Entreprise

Les meubles Kewlox, c’est belge ? "C’est belge et c’est 100 % wallon, monsieur", me répond-on fièrement au téléphone. "On", c’est un des employés de la société Kewlox au siège de l’entreprise, à Eghezée. Quand on a des contacts réguliers par téléphone, il suffit parfois d’une intonation dans la voix d’un interlocuteur pour "sentir" l’ambiance d’une organisation. C’est le cas ici, manifestement, et le ton sent bon l’enthousiasme. Et c’est compréhensible : Kewlox est une boîte qui marche, qui voit son chiffre d’affaires croître avec une belle régularité, et qui fait vivre actuellement une centaine de personnes. Le plan de développement actuel prévoit un doublement de l’activité à un horizon de 5 à 7 ans.

Son seul problème ? Peut-être une image un peu vieillotte, comme nous l’explique son administrateur-délégué, Georges Fontaine. Pour cet ingénieur, une des priorités du moment est "de retrouver la maîtrise des tendances, et d’imposer ces tendances. On a encore trop souvent l’image d’une entreprise qui produit des meubles en carton, alors que tout cela a évolué. Aujourd’hui, on travaille avec des panneaux de MDF (medium density fiber) très fins, qui ont l’avantage de ne contenir qu’un taux minimum de produits chimiques par rapport aux meubles produits par la concurrence, et avec des panneaux de plastique translucides colorés dont le recyclage est assuré par notre usine en Grande-Bretagne".

La société est gérée en bon père de famille pour des actionnaires familiaux qui considèrent leur participation comme un patrimoine à assurer sur le long terme. C’est pourquoi, bon an mal an, l’entreprise réinvestit 80 % des bénéfices disponibles dans l’outil de production. "On travaille sur la qualité, sur l’efficacité, et surtout sur la gestion de l’énergie : en 9 années, on a divisé par deux la quantité d’énergie nécessaire à la fabrication d’un meuble. Les déchets de bois, la sciure, sont utilisés dans l’installation de chauffage, et toute la gestion énergétique est centralisée et surveillée en permanence", explique encore ce patron-ingénieur. La production a plus que doublé, et la facture énergétique a baissé.

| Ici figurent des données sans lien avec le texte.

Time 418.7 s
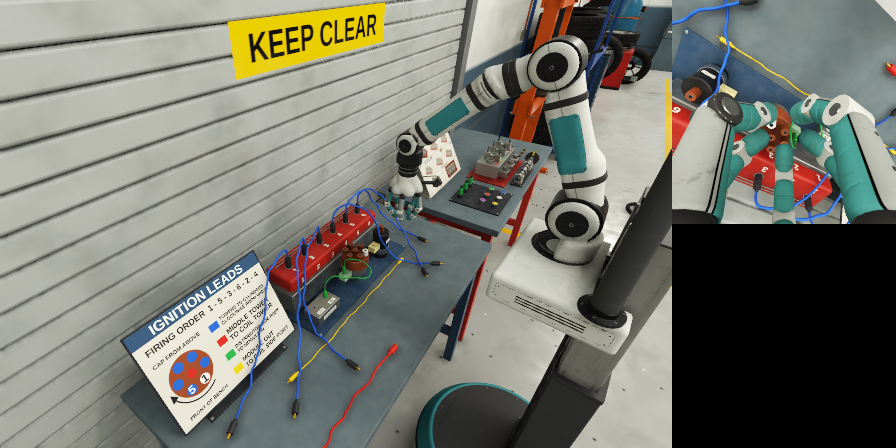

Et ce produit dont les pubs amusantes nous trottent dans la tête ? Il s’agit d’armoires, de meubles de rangement, de bureaux réalisés sur base d’une technologie développée en 1958 par un ingénieur britannique, Kewley, et cédée au négociant belge en produits métallurgiques Jacques Le Clercq. Ce dernier développe rapidement son produit et installe une usine en plein champs à Leuze-Eghezée où elle se trouve toujours aujourd’hui. Cinquante années de développement bien sage plus tard, le meuble Kewlox existe toujours, facile à monter, costaud, il suit ses propriétaires au fil du temps, se rajeunit à l’aide de quelques panneaux neufs. On en trouve même sur eBay, en lot ou à la pièce, avec un niveau de prix qui est en soi une preuve de la qualité des objets. "On ne le sait pas, mais la structure d’un meuble Kewlox est garantie à vie. Et on fabrique toujours les pièces détachées nécessaires. Les clients qui viennent nous voir avec des pièces détériorées, même par maladresse, sont bien accueillis", nous assure encore Georges Fontaine. Les objectifs de demain ? "On veut arriver dans tous nos points de vente, à fournir des meubles sur mesure dans les 48 heures, et avec le sourire !"

Les meubles Kewlox, fierté de cette entreprise wallonne, séduisent aussi à l’étranger, le groupe est aussi présent en France, en Allemagne, aux Pays-Bas et en Suisse. Chiffre d’affaires consolidé en 2009 ? Entre 10 et 12 millions d’euros, en tenant compte des activités de service des magasins. Du solide, aussi.